Masters of the Universe

Amazon MGM Studios hat also einen neuen »Masters of the Universe«-Film herausgebracht. Ich habe vor einer Weile das Review von David Hain auf YouTube gesehen, aber dann auch wieder vergessen, dass der Film existiert. Ich hatte keine wirkliche Absicht, ihn anzuschauen. Dann sah ich ihn auf Prime Video tatsächlich vorbeifliegen – es war also nicht nur ein Fiebertraum. Ich packte ihn auf die Watchlist. Freund M. berichtete, dass der Film unterhaltsam sei. Also habe ich ihn mir angeschaut. In der Besetzung finden sich viele bekannte Gesichter – den Hauptdarsteller kannte ich allerdings noch nicht: Nicholas Galitzine als Adam, Camila Mendes als Teela, Idris Elba als Duncan, James Purefoy als König Randor, Charlotte Riley als Königin Marlena, Jóhannes Haukur Jóhannesson als Fisto, Jared Leto als Skeletor, Alison Brie als Evil-Lyn und Morena Baccarin als The Sorceress.
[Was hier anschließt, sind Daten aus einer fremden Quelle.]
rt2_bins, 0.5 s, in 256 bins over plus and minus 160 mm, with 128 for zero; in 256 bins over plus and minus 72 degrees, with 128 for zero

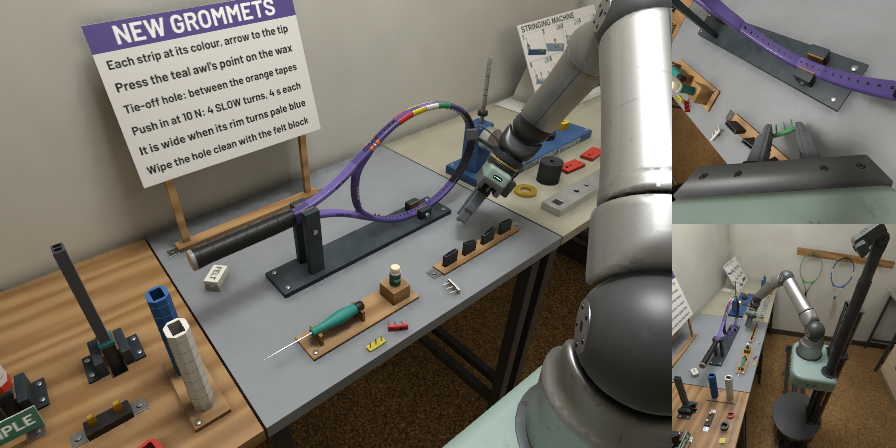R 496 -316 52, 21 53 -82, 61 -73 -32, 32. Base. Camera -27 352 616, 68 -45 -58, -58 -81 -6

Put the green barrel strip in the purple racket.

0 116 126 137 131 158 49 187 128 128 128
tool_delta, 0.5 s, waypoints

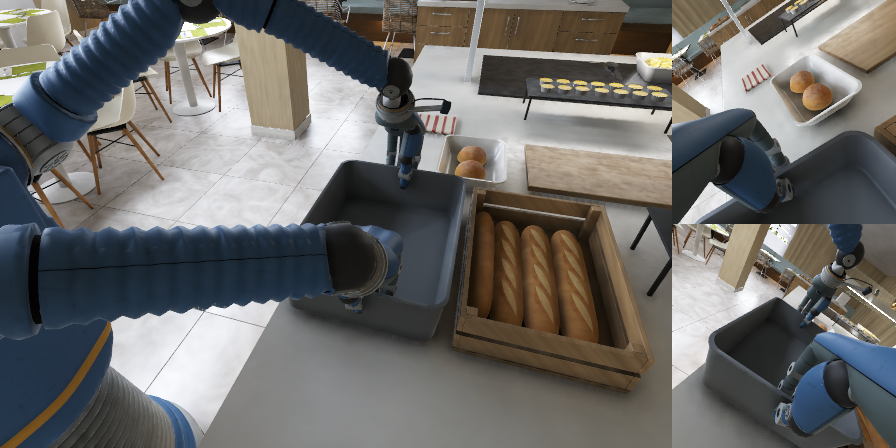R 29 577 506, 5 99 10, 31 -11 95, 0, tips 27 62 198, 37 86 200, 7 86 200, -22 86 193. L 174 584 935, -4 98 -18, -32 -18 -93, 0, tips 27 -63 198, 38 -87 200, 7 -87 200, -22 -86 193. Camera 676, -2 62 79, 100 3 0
Erwartungsmanagement – darauf kommt es an. Was erwarte ich von einem Film aus dem He-Man-Universum? Es ist schon erstaunlich, am Anfang eines Films ein »Mattel«-Logo zu sehen. Immerhin handelt es sich hier in erster Linie um Spielzeug und nicht um eine Welt mit ausgeklügelter Logik und Tiefe. Die große Macht heißt »The Power«, der starke Protagonist »He-Man«, sein Gegenspieler »Skeletor« ist überraschenderweise ein Skelett und dessen Handlangerin heißt »Evil-Lyn«. Doch der Film bekommt schon einmal Pluspunkte, da er sich gleich zu Beginn über diese Dinge lustig macht. Das passt hier insofern sehr gut, als es den Film erdet. Ganz im Sinne von: Okay, er nimmt sich selbst nicht zu ernst. Wir müssen nicht weiter über die unsinnigen Namen lachen, sondern können mit der Geschichte weitermachen.
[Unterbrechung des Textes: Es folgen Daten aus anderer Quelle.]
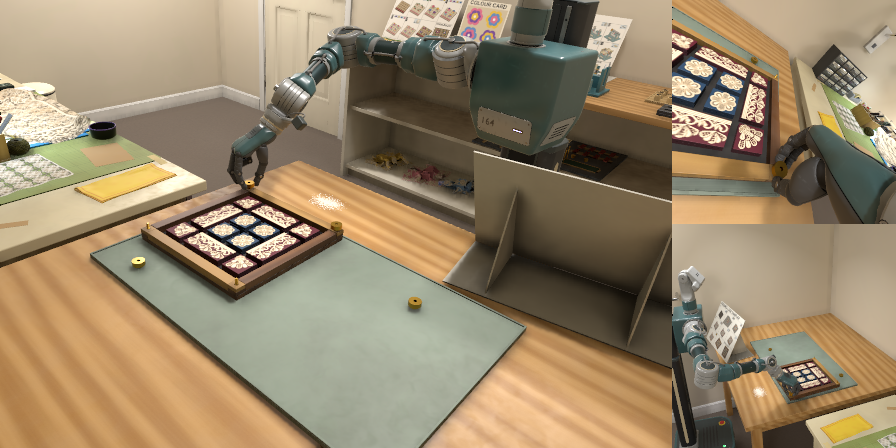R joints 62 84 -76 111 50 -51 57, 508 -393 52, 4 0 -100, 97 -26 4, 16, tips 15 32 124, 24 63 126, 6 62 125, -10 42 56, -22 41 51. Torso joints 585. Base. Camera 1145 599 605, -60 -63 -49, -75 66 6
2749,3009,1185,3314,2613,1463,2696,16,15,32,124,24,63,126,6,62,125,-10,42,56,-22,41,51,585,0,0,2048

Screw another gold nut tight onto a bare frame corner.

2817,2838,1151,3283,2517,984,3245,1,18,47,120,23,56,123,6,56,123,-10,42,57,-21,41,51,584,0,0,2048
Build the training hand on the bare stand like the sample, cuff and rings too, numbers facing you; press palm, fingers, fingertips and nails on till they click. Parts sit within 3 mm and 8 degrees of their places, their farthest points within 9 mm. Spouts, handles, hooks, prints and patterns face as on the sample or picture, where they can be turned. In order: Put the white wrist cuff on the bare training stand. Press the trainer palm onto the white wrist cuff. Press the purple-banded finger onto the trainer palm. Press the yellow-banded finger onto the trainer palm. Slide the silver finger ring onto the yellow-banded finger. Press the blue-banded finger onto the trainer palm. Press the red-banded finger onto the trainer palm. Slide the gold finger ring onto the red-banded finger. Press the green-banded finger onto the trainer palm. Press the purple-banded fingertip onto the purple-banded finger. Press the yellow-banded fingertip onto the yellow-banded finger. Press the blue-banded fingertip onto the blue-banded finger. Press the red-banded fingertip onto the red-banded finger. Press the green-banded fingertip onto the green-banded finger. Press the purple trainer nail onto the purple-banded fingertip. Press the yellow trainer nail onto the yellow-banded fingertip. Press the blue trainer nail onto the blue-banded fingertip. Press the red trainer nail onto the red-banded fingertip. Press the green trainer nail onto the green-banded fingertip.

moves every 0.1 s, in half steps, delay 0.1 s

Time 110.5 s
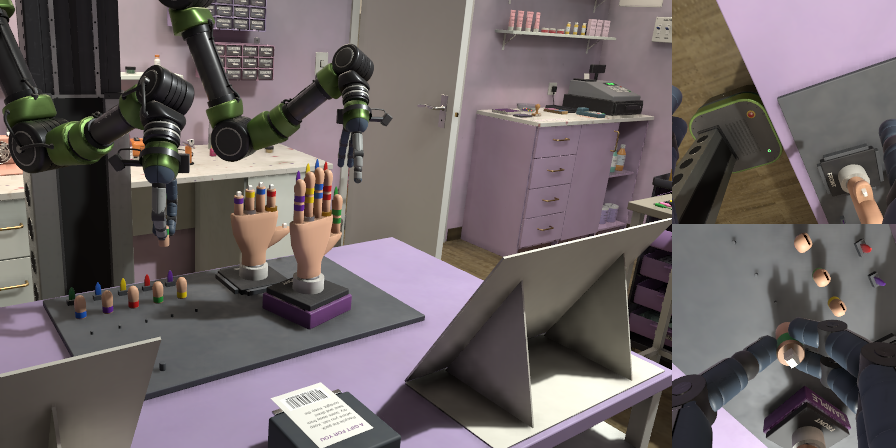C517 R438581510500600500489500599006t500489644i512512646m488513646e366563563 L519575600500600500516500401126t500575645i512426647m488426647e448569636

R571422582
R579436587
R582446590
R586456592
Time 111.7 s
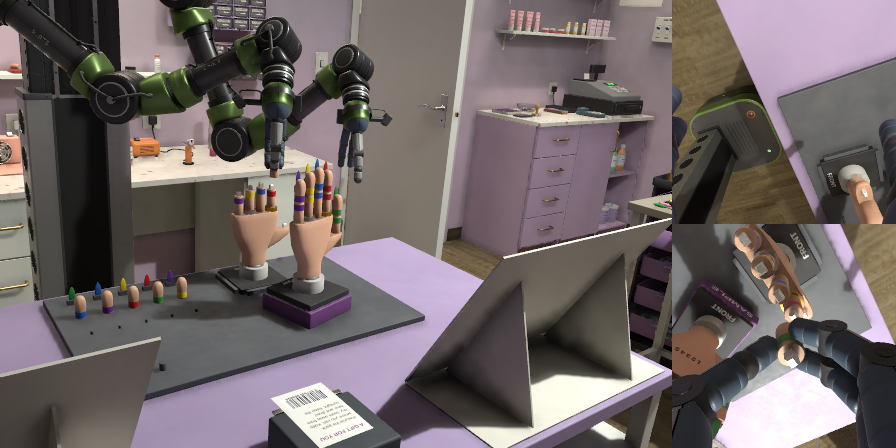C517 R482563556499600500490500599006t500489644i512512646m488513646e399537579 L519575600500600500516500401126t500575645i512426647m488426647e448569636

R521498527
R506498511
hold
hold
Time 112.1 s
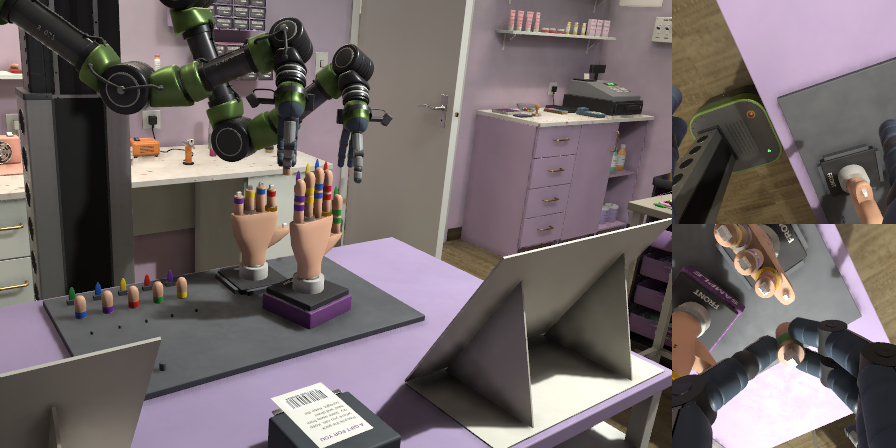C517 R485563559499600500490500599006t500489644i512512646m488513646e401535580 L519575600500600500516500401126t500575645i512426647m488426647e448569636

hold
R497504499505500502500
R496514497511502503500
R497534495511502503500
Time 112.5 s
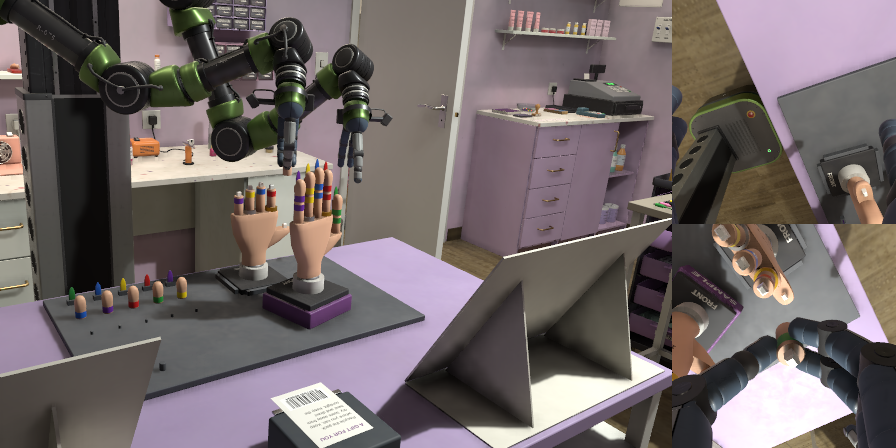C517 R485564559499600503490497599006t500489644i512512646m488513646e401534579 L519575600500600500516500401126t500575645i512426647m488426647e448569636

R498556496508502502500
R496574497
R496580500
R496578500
»Masters of the Universe« macht wirklich viel Spaß. Es ist ein sehr bunter Film. Das ist etwas Gutes. Oft trauen sich Filme nicht mehr, bunt zu sein. Das habe ich an »Man of Steel« so schade gefunden. Alles ist mit einem Sepiafilter überzogen. Auch die Marvel-Filme haben teilweise einen sehr ausgewaschenen Look, und echte Schwarztöne sucht man ohnehin vergeblich. Hier funktionieren die Kontraste hervorragend. Eternia ist eine schräge Welt in einer anderen Dimension oder zumindest weit von der Erde entfernt. Es ist die Heimat von Aliens und Monstern. Das darf ruhig bunt, wild und überzeichnet sein. Solange man sich innerhalb des Films nicht zu sehr darüber lustig macht.
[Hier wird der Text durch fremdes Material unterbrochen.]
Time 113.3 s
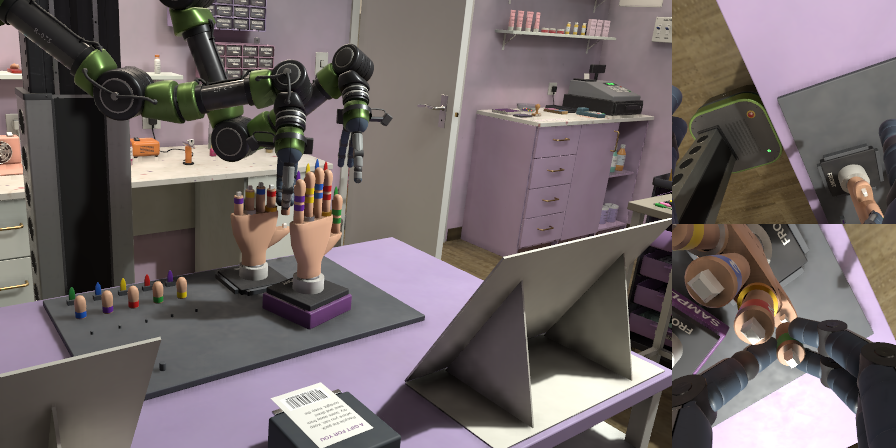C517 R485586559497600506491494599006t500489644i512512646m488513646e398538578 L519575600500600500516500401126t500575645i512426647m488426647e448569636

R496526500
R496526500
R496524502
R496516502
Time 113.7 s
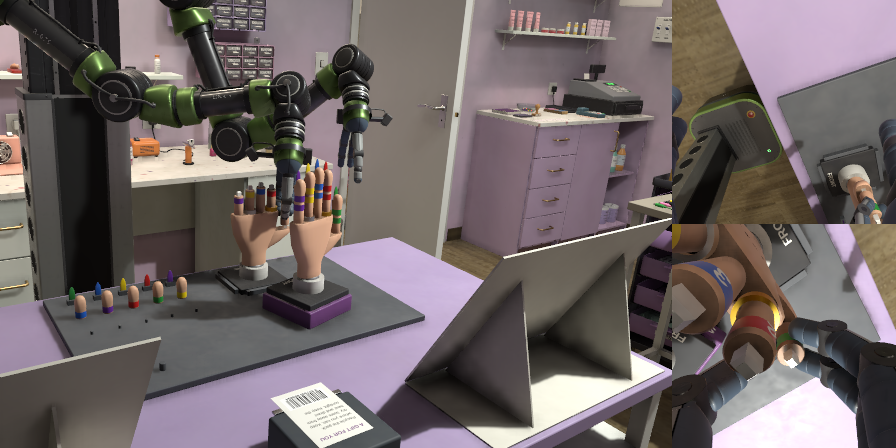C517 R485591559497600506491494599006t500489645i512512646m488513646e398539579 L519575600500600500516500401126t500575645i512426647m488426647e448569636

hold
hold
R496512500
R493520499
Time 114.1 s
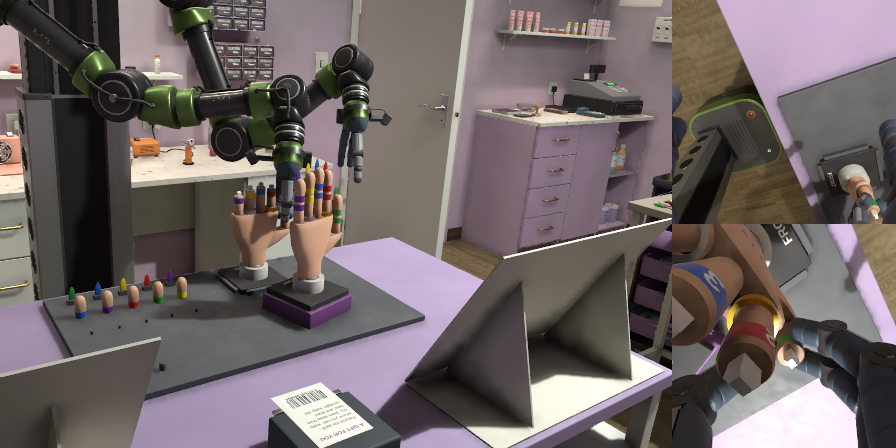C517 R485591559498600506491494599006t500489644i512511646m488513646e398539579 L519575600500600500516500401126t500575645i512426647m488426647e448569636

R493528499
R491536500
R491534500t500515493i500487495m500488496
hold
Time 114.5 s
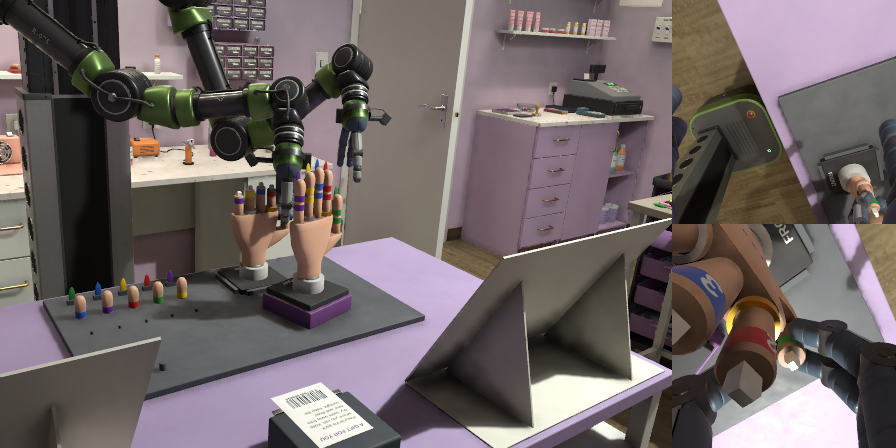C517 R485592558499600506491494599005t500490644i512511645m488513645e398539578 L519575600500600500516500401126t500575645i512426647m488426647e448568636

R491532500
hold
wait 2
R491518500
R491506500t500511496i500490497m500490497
Und diese Balance bekommt »Masters of the Universe« meist sehr gut hin. Denn auch wenn es eine schräge Welt ist, erzählt die Geschichte durchaus dramatische Dinge. Immerhin verliert Adam seine Eltern, seinen Vater sogar zweimal. Er wird in eine fremde Welt geworfen und muss sich dort zurechtfinden. Plötzlich stellt er fest, dass er der Auserwählte ist. Seine Jugendliebe taucht auf, während er von einer zu groß geratenen Wildkatze verfolgt wird. Er erzählt seinen Dates seine wahre Herkunft – wie kann man sich nach so vielen Jahren noch so seltsam anstellen? Wir erleben Charaktere namens Fisto, Ram-Man und Trap-Jaw. Come on. Aber okay. Sogar Dolph Lundgren ist kurz zu sehen und gibt dem »Neuen« ein paar rätselhafte Tipps. All das steckt in einem einzigen Film, und trotzdem funktioniert es irgendwie.

Die Action ist gut gemacht, die Welt sieht glaubhaft und kohärent aus, und das CGI fügt sich mit dem Rest des Films und den Schauspieler*innen zu einem stimmigen Bild zusammen. »Masters of the Universe« macht Spaß beim Zusehen, wenn man die Erwartungen entsprechend anpasst. Ich habe den alten Film schon lange nicht mehr gesehen und weiß gar nicht, ob ich das noch tun muss. Die Version von 2026 ist für mich ein würdiger, absurder Nachfolger. Bekommen wir mehr von dieser Welt zu sehen? Ich hoffe es. Wir brauchen solche Filme: handwerklich gut gemacht, nicht zu ernst, aber doch ernst genug. Filme, die einfach Spaß machen und ihr Publikum für nicht zu dumm halten, fünf Minuten aufzupassen. Es war höchste Zeit für einen richtigen He-Man. Wer weiß, vielleicht trifft er demnächst auf eine She-Woman. Ich drücke die Daumen.